Monday, September 22, 2008

Securities, Bonds, Yields...My Brain Hurts Already...


Holy cow! Today I started studying and the schedule is grueling. I don't know if I can learn that fast. I've started studying for the Series 6 exam and I'm supposed to read one unit a day and take a 25 question unit exam, getting a minimum 70% consecutively 3 times. In one day. The first unit is 75 pages. The book: the size of the white pages. I don't know if my brain is rusty or what, because it's just not absorbing as well as I'd like. My trainer told me this morning that the first unit is the hardest and most insignificant, as the basic concepts that are introduced are just reiterated throughout the rest of the units.

Today was a crazy day, as I still need 4 policies this week to qualify for a bonus. I had two for in the pipe, but they were the hardest close I've had to date. I pulled out all the stops to accommodate what they were requesting including fighting with billing, and agent assistance, and finally calling my territorial manager who was awesome and really helped me reach a compromise for their request. Two more policies and I'm good to go. Sure it's a bonus, but really it's the pressure of a policy goal for the region I have to fulfill.

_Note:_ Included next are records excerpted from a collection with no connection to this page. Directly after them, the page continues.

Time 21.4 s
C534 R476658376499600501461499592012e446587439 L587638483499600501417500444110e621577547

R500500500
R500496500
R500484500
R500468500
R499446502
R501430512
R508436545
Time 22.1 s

Rodney and Isaac came to visit at the office and I was really glad to see them as it's been a couple of weeks since Rodney started his new schedule at work, which requires him to be asleep by 7:00 pm. I left with them and came home to eat, since I was so busy studying and making the calls for help, lunch slipped away from me. I came home, ate, and have been studying since, taking this break to vent. I'm actually absorbing more in the comforts of home as opposed to a sterile office environment. I plan on working on the exams in the morning, and then starting unit two at the office. It's scary not being able to absorb the massive amounts of information right away, but once I find my niche I'll be ok. I know it. Please send good, positive energy my way. I need all the help I can get.

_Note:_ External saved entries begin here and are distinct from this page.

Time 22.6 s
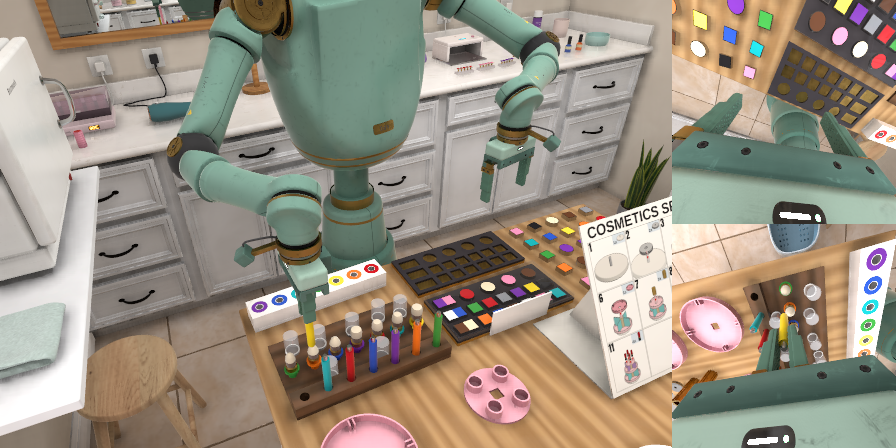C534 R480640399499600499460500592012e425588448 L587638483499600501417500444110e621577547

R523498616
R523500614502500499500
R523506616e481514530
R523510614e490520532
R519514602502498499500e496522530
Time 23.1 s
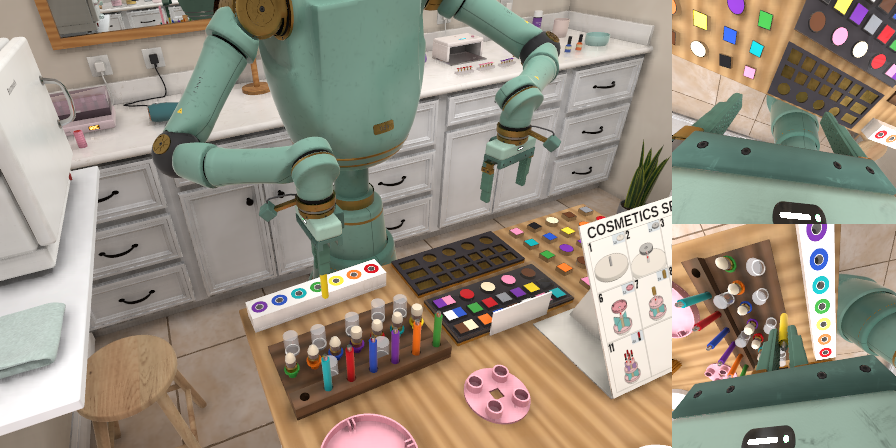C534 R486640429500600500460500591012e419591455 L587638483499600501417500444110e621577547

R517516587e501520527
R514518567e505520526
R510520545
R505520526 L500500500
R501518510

Saturday, September 20, 2008

From PostSecret

PostSecret is a great site and I check it every Saturday night or Sunday morning. This secret I loved because I can so relate. I love the Harry Potter series!

It's Been Over 3 Hours and I'm Still In Shock...

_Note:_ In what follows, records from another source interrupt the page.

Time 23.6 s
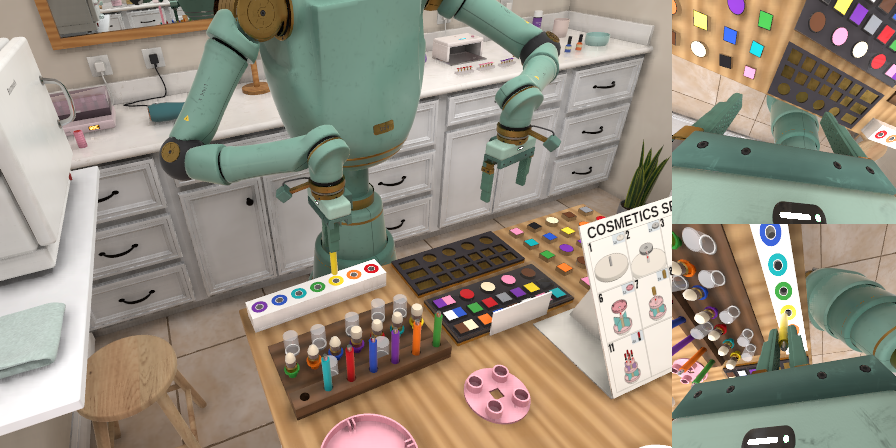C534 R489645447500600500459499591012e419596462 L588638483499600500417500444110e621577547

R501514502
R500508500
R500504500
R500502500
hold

I went to see my grandma this afternoon, as I haven't seen her since 4th of July. She's doing a ton better after a series of strokes, and after all of that happened I had a really hard time going to see her. I enjoyed listening to her update me on all of the family gossip. But when I was getting up to leave, I told her that I had to go grocery shopping and she asked me what I buy now that the boys don't live with me. I told her that I mainly buy snack food and don't really eat a lot anymore since I don't really have to cook. And she told me that she knew I didn't eat a lot because I was thin. NEVER in my life has my grandma told me I was thin; always that she could tell that I was losing weight and to keep it up, but NEVER THIN! I sit here and think about that and I'm still in shock. I don't know if I'll ever get over it. Next week my uncle is having his 60th birthday party and it is going to be HUGE, family from San Francisco is coming in for this party. I'm curious to see what others are going to say. I need to find a fabulous dress to wear to that shin dig stat!

Friday, September 19, 2008

Last Day of School...



Well at least that's how I felt when I left work today. (BTW... I always wanted to run out the front doors of school and throw my books and papers up in the air like they do in the movies.) Today was the last day at my old position and I start my new position on Monday. I will still be writing home and auto insurance, but I will be able to do so much more than that in the future. Monday I start studying for the series 6 exam, then the series 63, and finally life and health. There is going to be so much information to learn, I can only pray I will absorb it all like a sponge and then squeeze it out all over the tests. One step at a time is the only way I can look at it, and I'm seriously living minute by minute. The past 3 weeks have been so surreal I'm really looking forward to the weekend before diving in on Monday. I hope you all have a fabulous and safe weekend!!!